The Scholar and the Last Faerie Door
- First edition cover
- Author: H. G. Parry
- Language: English
- Genres: Historical fantasy
- Publisher: Orbit Books
- Publication date: October 2024
- Publication place: New Zealand
- Media type: Trade paperback
- Pages: 464
- ISBN: 978-0-356-52032-2

= The Scholar and the Last Faerie Door =

2024 novel by H. G. Parry

The Scholar and the Last Faerie Door is a 2024 historical fantasy novel by New Zealand author H. G. Parry. It was first published in October 2024 in the United Kingdom by Orbit Books and in the United States by its imprint, Redhook Books. The story takes place during and immediately after World War I, and concerns a faerie who kills hundreds of soldiers and curses a number of others during the Battle of Amiens in 1918.

==Plot summary==
Clover Hill is a farmgirl living in Pendle Hill near Lancashire in England. Mathew, her older brother and a soldier in World War I, returns home in 1918 from the Battle of Amiens, inflicted with a debilitating fae curse, Clover discovers that during the battle, a mage summoned a faerie for help, and it killed hundreds of soldiers and cursed a number of others. She learns for the first time of existence of magic, and of the powerful aristocratic Families who have kept it a secret from the world for hundreds of years. She also learns of Camford, the Families' secret academy of magic attached to Oxford and Cambridge Universities. In 1920, determined to cure Mathew of his curse, Clover manages to obtain a scholarship and enrols at Camford, despite not being Family and a woman.

At Camford, Clover learns that after the tragedy at Amiens, practising faerie magic was prohibited and all the doors to faerie country were sealed. But she becomes friends with three other students, Alden, Hero and Eddie, who are also interested in studying the forbidden subject. During one of the university holidays, Alden invites the others to stay at his Ashfield mansion. Unbeknown to the others, there is a faery door in Ashfield that Alden used when he was 12 to bargain with a faerie to keep his older brother, Thomas, out of the war. The faerie kept its promise by abducting Thomas. Ever since Alden has been trying to get the faerie to release his brother. The four students experiment with what they have learnt about faerie magic and manage to open the door. The same faerie appears, but things go wrong and their binding spell that was supposed to contain the creature, fails, and it escapes and possesses Hero.

==Critical reception==
In a review of The Scholar and the Last Faerie Door in Booklist, Lynnanne Pearson described the book as "vivid" and "intelligent". She stated that "like the best fantasy novels", it is "a mirror to our own world and the problems within it". Pearson gave the novel a "highly recommended" rating. A starred review in Publishers Weekly called the book an "ambitious historical fantasy" that "skillfully weaves together the mysterious and the mundane". It said Parry's portrayal of post-World War I England is "complex, introspective, and impressive." In another starred review, Marlene Harris stated in the Library Journal that the novel is "an immersive world of power politics, magical societies, and world-shattering consequences". She recommended it to readers who enjoyed the "post-WWI high-magic high society" in the Last Binding series by Freya Marske.

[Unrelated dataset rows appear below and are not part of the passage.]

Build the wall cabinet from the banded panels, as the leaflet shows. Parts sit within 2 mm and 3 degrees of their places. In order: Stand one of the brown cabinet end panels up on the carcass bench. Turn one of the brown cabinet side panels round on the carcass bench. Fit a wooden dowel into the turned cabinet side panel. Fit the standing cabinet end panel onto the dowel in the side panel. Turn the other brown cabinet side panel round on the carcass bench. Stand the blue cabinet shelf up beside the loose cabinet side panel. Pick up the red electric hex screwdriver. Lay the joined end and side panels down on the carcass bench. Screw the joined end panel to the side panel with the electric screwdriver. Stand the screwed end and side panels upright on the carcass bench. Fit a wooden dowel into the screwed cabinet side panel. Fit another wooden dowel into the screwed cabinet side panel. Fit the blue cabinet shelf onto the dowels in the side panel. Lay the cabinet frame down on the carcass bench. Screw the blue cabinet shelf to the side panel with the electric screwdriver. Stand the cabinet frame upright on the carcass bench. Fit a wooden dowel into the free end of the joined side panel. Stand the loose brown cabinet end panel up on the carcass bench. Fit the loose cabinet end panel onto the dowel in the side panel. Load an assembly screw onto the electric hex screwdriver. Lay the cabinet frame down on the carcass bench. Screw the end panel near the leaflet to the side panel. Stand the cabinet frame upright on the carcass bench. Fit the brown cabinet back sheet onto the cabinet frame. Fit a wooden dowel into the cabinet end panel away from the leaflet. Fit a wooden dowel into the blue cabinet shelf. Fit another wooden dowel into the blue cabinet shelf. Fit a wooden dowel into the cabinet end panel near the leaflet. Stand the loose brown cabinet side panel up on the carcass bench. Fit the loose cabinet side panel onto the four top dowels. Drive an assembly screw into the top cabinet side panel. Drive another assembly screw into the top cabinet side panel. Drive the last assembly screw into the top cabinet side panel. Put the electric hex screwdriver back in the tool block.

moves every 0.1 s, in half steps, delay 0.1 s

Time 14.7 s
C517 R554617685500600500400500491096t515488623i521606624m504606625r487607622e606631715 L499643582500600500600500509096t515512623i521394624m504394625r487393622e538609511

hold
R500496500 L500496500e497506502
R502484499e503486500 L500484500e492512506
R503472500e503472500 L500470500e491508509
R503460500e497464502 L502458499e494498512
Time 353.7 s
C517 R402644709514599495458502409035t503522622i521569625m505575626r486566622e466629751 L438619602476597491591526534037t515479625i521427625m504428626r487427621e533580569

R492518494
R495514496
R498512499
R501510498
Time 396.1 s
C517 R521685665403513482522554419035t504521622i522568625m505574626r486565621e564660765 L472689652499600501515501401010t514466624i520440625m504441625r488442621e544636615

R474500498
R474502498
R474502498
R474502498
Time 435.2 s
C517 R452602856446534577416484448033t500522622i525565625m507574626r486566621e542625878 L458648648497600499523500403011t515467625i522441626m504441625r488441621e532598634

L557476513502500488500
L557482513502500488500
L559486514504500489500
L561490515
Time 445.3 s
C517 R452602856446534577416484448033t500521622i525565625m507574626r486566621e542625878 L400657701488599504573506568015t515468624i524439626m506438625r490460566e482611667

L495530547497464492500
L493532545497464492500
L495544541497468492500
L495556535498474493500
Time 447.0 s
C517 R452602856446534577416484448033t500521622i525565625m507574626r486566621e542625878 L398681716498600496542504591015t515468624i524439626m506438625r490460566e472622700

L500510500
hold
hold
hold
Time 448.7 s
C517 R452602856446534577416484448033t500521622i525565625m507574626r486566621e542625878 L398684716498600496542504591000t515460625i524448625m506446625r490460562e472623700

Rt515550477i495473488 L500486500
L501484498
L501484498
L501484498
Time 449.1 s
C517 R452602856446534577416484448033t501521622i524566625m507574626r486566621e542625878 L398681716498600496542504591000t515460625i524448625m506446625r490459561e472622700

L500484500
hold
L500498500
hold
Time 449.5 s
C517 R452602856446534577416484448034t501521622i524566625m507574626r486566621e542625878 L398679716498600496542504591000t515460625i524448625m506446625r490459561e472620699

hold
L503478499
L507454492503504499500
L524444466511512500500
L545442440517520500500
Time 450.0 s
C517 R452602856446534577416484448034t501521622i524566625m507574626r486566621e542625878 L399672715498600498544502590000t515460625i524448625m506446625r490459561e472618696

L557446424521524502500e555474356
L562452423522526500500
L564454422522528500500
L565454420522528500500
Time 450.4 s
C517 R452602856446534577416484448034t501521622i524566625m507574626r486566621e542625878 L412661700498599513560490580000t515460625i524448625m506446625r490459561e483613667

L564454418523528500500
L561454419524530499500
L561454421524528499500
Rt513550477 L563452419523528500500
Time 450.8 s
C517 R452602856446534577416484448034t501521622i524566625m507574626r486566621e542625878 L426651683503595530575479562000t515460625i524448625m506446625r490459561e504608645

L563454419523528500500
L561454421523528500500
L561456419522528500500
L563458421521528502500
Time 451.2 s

Reviewing The Scholar and the Last Faerie Door in The Fantasy Hive, Bethan Hindmarch was impressed with Parry's worldbuilding, and stated that the book's "heady mix" of faeries and secret magic societies "utterly transported me". Hindmarch complimented Parry on her characterisation and just how "believable and relatable" Clover and those around her are. She said the book reminded her of Susanna Clarke's alternate history, Jonathan Strange & Mr Norrell with its "nebulous worlds" and the mysterious fae.